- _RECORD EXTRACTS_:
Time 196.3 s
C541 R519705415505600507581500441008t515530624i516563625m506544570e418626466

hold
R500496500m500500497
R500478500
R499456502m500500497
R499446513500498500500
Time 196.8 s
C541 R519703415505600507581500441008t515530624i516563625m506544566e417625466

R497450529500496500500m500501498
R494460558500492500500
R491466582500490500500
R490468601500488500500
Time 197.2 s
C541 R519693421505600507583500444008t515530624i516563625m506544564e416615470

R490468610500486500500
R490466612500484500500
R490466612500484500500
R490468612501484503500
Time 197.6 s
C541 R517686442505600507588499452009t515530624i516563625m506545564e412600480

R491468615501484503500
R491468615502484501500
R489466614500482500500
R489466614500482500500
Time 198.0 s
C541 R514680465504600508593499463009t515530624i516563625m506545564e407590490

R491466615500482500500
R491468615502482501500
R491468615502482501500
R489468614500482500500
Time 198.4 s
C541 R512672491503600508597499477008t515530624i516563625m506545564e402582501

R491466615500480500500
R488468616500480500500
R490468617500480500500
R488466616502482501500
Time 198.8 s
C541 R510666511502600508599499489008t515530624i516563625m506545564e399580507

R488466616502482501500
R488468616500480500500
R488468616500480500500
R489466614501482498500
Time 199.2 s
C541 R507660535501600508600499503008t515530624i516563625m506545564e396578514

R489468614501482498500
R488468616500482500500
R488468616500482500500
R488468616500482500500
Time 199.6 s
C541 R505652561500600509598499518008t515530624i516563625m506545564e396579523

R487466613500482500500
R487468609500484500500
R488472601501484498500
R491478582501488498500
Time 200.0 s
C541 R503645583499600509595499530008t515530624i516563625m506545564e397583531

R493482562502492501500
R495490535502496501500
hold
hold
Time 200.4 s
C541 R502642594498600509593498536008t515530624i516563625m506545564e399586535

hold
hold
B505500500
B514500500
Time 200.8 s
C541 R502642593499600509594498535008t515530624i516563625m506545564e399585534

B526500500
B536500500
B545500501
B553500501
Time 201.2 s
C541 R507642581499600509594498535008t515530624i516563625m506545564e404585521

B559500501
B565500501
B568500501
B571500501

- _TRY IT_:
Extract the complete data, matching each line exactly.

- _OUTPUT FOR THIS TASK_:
Time 196.3 s
C541 R519705415505600507581500441008t515530624i516563625m506544570e418626466

hold
R500496500m500500497
R500478500
R499456502m500500497
R499446513500498500500
Time 196.8 s
C541 R519703415505600507581500441008t515530624i516563625m506544566e417625466

R497450529500496500500m500501498
R494460558500492500500
R491466582500490500500
R490468601500488500500
Time 197.2 s
C541 R519693421505600507583500444008t515530624i516563625m506544564e416615470

R490468610500486500500
R490466612500484500500
R490466612500484500500
R490468612501484503500
Time 197.6 s
C541 R517686442505600507588499452009t515530624i516563625m506545564e412600480

R491468615501484503500
R491468615502484501500
R489466614500482500500
R489466614500482500500
Time 198.0 s
C541 R514680465504600508593499463009t515530624i516563625m506545564e407590490

R491466615500482500500
R491468615502482501500
R491468615502482501500
R489468614500482500500
Time 198.4 s
C541 R512672491503600508597499477008t515530624i516563625m506545564e402582501

R491466615500480500500
R488468616500480500500
R490468617500480500500
R488466616502482501500
Time 198.8 s
C541 R510666511502600508599499489008t515530624i516563625m506545564e399580507

R488466616502482501500
R488468616500480500500
R488468616500480500500
R489466614501482498500
Time 199.2 s
C541 R507660535501600508600499503008t515530624i516563625m506545564e396578514

R489468614501482498500
R488468616500482500500
R488468616500482500500
R488468616500482500500
Time 199.6 s
C541 R505652561500600509598499518008t515530624i516563625m506545564e396579523

R487466613500482500500
R487468609500484500500
R488472601501484498500
R491478582501488498500
Time 200.0 s
C541 R503645583499600509595499530008t515530624i516563625m506545564e397583531

R493482562502492501500
R495490535502496501500
hold
hold
Time 200.4 s
C541 R502642594498600509593498536008t515530624i516563625m506545564e399586535

hold
hold
B505500500
B514500500
Time 200.8 s
C541 R502642593499600509594498535008t515530624i516563625m506545564e399585534

B526500500
B536500500
B545500501
B553500501
Time 201.2 s
C541 R507642581499600509594498535008t515530624i516563625m506545564e404585521

B559500501
B565500501
B568500501
B571500501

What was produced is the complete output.